Dr. Marks raises a practical concern: some consultants hesitate to contradict molecular results. Dr. Cockerell counters this, noting that all information, whether it is morphology, immunostains, molecular studies, and/or clinical context, must be integrated. In some cases, uncertainty remains despite exhaustive workup.10 This diagnostic gray zone has contributed to greater adoption of terms like melanocytoma. Acknowledging uncertain biologic behavior, providing transparent communication, and offering medicolegal protection through accuracy rather than overconfidence is the key. “You didn’t call it benign. You didn’t call it malignant. You did your best and rendered a reasonable opinion.”
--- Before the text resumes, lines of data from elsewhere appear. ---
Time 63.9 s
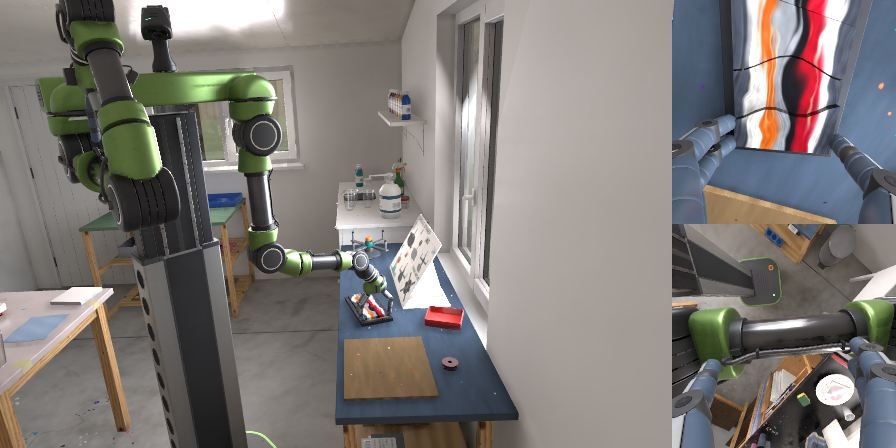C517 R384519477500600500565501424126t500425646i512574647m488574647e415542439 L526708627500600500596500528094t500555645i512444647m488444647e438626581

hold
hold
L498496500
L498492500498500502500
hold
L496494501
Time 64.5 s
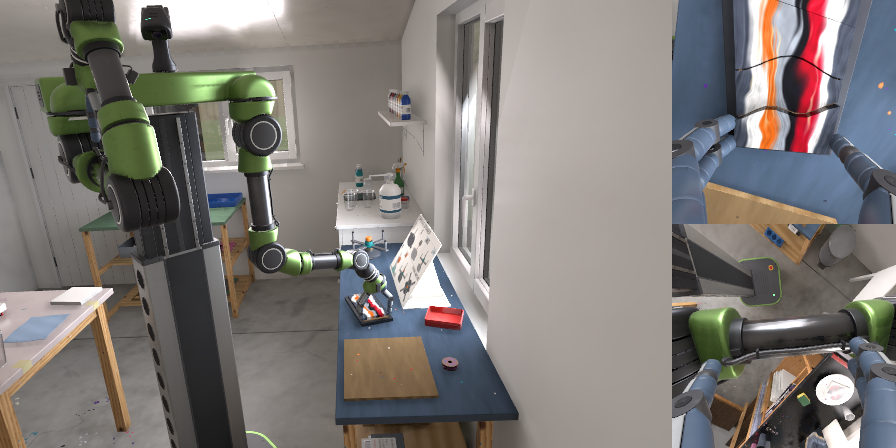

Practical Takeaways for the Practicing Dermatopathologist

This discussion highlights several key principles:

    • Second opinions are valuable but not inherently objective
    • Overreliance on either consultants or stains can mislead
    • Molecular tests offer additional clarity, not definitive answers
    • Following a reasonable, documented workup is what matters most legally

 

Looking ahead, Dr. Cockerell does not foresee molecular tools or artificial intelligence replacing second opinions entirely, but he does expect them to reduce unnecessary external consultations and empower more dermatopathologists to manage complex cases independently. “If you want to practice dermatopathology and read pigmented lesions, these tools can give you confidence. You don’t have to send everything out.”

References

  1. Geller BM, Frederick PD, Knezevich SR, et al. Pathologists’ use of second opinions in interpretation of melanocytic cutaneous lesions: policies, practices, and perceptions. Dermatol Surg. 2018;44(2):177–185.
  2. Elmore JG, Eguchi MM, Barnhill RL, et al. Effect of prior diagnoses on dermatopathologists’ interpretations of melanocytic lesions: a randomized controlled trial. JAMA Dermatol. 2022;158(9):1040–1047.
  3. Elmore JG, Barnhill RL, Elder DE, et al. Pathologists’ diagnosis of invasive melanoma and melanocytic proliferations: observer accuracy and reproducibility study. BMJ. 2017;357:j2813.
  4. Carney PA, Frederick PD, Reisch LM, et al. How concerns and experiences with medical malpractice affect dermatopathologists’ perceptions of their diagnostic practices when interpreting cutaneous melanocytic lesions. J Am Acad Dermatol. 2016;74(2):317–324.
  5. High WA. Malpractice in dermatopathology: principles, risk mitigation, and opportunities for improved care for the histologic diagnosis of melanoma and pigmented lesions. Clin Lab Med. 2008;28(2):261–284.
  6. Troxel DB. Medicolegal aspects of error in pathology. Arch Pathol Lab Med. 2006;130(5):617–619.
  7. AUC Committee Members, Fung MA, Vidal CI, et al. Appropriate use criteria for ancillary diagnostic testing in dermatopathology: new recommendations for 11 tests and 220 clinical scenarios from the American Society of Dermatopathology Appropriate Use Criteria Committee. J Cutan Pathol. 2022;49(3):231–245.
  8. Goldberg MS, Cockerell CJ, Rogers JH, et al. Appropriate statistical methods to assess cross-study diagnostic 23-gene expression profile test performance for cutaneous melanocytic neoplasms. Am J Dermatopathol. 2024;46(12):833–838.
  9. Marks E, Jarell A, Ludzik J, et al. A physician’s guide to the use of gene expression profile ancillary diagnostic testing for cutaneous melanocytic neoplasms. J Clin Aesthetic Dermatol. 2023;16(4):12–20.
  10. Cockerell CJ. Commentary on atypical melanocytic proliferations. Dermatol Surg. 2018;44(2):175–176.